4 In August 2004 Lee Hsien Loong, Lee Kuan Yew’s oldest son, became the third prime minister in post-independence history. The retiring prime minister, Goh Chok Tong, was appointed the ‘senior minister’, replacing the senior Lee, and Lee Kuan Yew was appointed to the newly created position, the ‘minister mentor’. These are both cabinet-level appointments.

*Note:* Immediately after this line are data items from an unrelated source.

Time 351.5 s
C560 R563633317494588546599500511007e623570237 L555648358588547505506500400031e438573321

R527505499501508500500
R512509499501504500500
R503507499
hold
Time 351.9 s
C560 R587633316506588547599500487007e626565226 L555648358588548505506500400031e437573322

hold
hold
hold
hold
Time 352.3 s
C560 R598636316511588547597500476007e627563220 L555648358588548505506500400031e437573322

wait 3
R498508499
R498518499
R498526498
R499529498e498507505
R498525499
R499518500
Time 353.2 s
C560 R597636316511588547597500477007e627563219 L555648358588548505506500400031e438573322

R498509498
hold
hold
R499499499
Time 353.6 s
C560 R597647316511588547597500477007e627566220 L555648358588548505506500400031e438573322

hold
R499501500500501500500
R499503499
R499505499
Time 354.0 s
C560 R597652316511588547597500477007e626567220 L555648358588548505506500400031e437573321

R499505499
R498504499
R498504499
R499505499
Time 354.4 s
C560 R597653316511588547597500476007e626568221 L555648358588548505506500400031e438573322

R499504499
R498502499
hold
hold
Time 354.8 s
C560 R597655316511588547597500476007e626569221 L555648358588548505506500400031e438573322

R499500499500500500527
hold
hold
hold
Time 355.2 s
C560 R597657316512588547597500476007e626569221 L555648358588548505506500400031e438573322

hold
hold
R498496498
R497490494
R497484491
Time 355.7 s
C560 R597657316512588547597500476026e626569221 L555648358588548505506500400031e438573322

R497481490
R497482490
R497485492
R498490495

Both Goh and Lee Senior stepped down from the cabinet after the general election of 2011.

5 For a general discussion of Southeast Asian authoritarian capitalist development see Robison et al. (1993). The authors observe: ‘Where capitalist growth is vigorous and where the national economy becomes increasingly integrated with the world economy … pressure [for the state to be less interventionist] becomes more difficult for regimes to resist.… [T]he new relationship between market capitalism and the state requires mechanisms of accountability inimical to the most authoritarian regimes, with Singapore’s notable exception’ (29). The term ‘authoritarian’ suggests a category of state brutality that Singapore does not quite fit into – it is here that perhaps we can see how ‘government’, ‘governmentality’ and, indeed, Gramscian ‘hegemony’ all simultaneously operate in the city state. Chua Beng Huat (2011) has recently argued that in Singapore ‘liberalisation is inevitable’.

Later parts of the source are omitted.